Yeh Khula Aasman, Raghuvir Yadav

★☆☆☆☆

<Review by: Sailesh Ghelani>

Directed by Gitanjali Sinha. Starring Raghuvir Yadav, Yashpal Sharma, Manjusha Godse, Raj Tandon, Anya Anand, Kishor Nadalskar, Nitin Kerur, Aditya Sidhu, Gulshan Pandey.

Thinking Yeh Khula Aasman to be a niche film and seeing that it has won some awards internationally I figured I’d catch this Hindi film. Never again will I make this mistake. 

Don’t be fooled by all those awards wreaths (most are just ‘Selected’) adorning the poster of Yeh Khula Aasman. One of them is from the ‘Haryana Film Festival’!

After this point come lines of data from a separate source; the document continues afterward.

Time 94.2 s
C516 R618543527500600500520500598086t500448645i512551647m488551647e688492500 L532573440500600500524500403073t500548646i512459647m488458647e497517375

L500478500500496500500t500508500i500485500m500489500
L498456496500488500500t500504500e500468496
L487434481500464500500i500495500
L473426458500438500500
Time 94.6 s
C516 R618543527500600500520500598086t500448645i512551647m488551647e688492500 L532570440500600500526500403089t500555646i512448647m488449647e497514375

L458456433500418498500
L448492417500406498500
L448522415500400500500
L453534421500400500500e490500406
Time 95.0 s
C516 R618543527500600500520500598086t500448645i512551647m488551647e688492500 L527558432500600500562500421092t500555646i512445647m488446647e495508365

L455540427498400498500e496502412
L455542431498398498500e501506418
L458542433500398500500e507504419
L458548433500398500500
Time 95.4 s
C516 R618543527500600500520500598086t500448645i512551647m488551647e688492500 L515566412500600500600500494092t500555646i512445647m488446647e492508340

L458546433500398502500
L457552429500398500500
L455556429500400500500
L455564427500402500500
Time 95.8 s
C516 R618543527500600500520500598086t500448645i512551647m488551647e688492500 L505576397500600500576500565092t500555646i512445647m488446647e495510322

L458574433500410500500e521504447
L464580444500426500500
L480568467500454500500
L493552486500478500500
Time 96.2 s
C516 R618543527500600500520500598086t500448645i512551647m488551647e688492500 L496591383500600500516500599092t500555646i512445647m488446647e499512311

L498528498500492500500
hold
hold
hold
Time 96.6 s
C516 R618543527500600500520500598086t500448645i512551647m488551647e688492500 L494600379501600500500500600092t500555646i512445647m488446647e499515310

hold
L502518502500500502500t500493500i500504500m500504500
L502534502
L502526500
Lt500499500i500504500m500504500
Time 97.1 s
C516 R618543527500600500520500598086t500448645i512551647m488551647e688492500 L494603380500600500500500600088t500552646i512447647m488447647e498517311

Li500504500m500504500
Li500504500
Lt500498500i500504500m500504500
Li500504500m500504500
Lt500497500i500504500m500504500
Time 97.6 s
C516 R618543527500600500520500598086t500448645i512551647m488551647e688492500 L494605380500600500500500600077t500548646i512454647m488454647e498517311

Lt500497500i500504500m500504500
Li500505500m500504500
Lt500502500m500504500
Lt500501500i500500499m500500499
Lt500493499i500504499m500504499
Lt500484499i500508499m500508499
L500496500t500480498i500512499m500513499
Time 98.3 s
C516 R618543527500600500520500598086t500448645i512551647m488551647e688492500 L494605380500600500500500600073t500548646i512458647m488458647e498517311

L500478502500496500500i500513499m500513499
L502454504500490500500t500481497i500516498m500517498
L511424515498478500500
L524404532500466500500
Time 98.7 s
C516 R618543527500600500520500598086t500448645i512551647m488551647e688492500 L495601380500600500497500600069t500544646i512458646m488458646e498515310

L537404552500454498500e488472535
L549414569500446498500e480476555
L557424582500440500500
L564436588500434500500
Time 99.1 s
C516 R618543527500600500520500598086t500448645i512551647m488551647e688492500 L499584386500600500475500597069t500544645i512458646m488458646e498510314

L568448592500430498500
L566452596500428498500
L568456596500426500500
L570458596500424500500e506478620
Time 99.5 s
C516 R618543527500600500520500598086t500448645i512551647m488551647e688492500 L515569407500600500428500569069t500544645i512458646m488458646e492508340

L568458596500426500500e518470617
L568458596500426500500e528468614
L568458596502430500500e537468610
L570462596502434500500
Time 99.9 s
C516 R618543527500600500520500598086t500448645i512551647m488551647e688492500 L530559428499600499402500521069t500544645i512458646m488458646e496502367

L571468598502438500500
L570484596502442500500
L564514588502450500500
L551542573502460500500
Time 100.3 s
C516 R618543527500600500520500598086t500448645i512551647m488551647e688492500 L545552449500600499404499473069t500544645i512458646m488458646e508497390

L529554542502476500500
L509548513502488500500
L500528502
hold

The story is about Avinash (Raj Tandon) who has been banished to Mumbai to study while his parents played by Yashpal Sharma and Manjusha Godse are busy with their careers in England. The poor boy fails, gets disheartened and decides to go back to his old family house in a village where his loving old grand father Dadu Gulab (Raghubir Yadav) still stays, longing for his family to return to see him. Needless to say dadu is elated upon his grandson’s return and bursts into song soon after.

Avinash’s parents still don’t seem to care, preferring to stay on in England (though very much shot in a tacky home in India) while their son slowly dips into depression. So much so that the filmmaker shows us a vessel of water bubbling over as a metaphor. And then some very TV soap music plays as dadu, in slow motion, runs up the bungalow steps towards his grandson’s room where he finds Avinash… with a bit of a fever. Anti-climax is an understatement.

Avinash is so whiny and irritating that you can’t really empathise with him. And then of course the neighbour uncle’s daughter played by horrible actor Anya Anand falls for him and keeps telling him to fly kites. Because the village has a kite flying competition, which dadu had won eons ago, and his arch nemesis’s son challenges Avinash to a kite duel. Snore…

Only Raghubir Yadav’s performance is noteworthy but he too soon gets corny, throaty and on your nerves. ‘Fly the kite, win the competition,’ they all go. ‘No, I can’t do it, I’m too depressed,’ says Avinash. ‘But dadu may be dying, you have to, for him.’ (*bangs head on front theatre seat*.)

Apart from the long, boring, needless shots of the kite flying competition, this film is poorly produced, poorly acted and poorly directed. Whoever is giving away these awards needs to be shot at once. This film looks like it was made in the 80s (and not in a good way), it is so dated but apparently it was shot just a year ago. Shameful. It is filled with so much faux, cliche philosophical drivel about ‘focussing’ and ‘thinking positive’ that you want to just kill the writer.

Indian critics are talking about how many crocins, disprins (asprins) they need after horrendous films and while the PR people for this film were talking about giving away kites for the movie, I was thinking one of those meds would have been a better idea.

Note: Apparently the makers of Yeh Khula Aasmaan threatened to sue one of the writers of another site who gave the film a bad review. I tweeted about this saying that they would have their hands full of they did that to all the reviewers! Such sore losers, aren’t they? Why have a press show if you can’t take the bad reviews? And just because a film gets ‘awards’ at ‘dubious’ film festivals doesn’t mean it has to be liked by all.

Of course the director Gitanjali Sinha tweeted in response: ‘We have the humility to appreciate honest opinions’… ‘but cant encourage young writers to question the credibility of respected festivals’.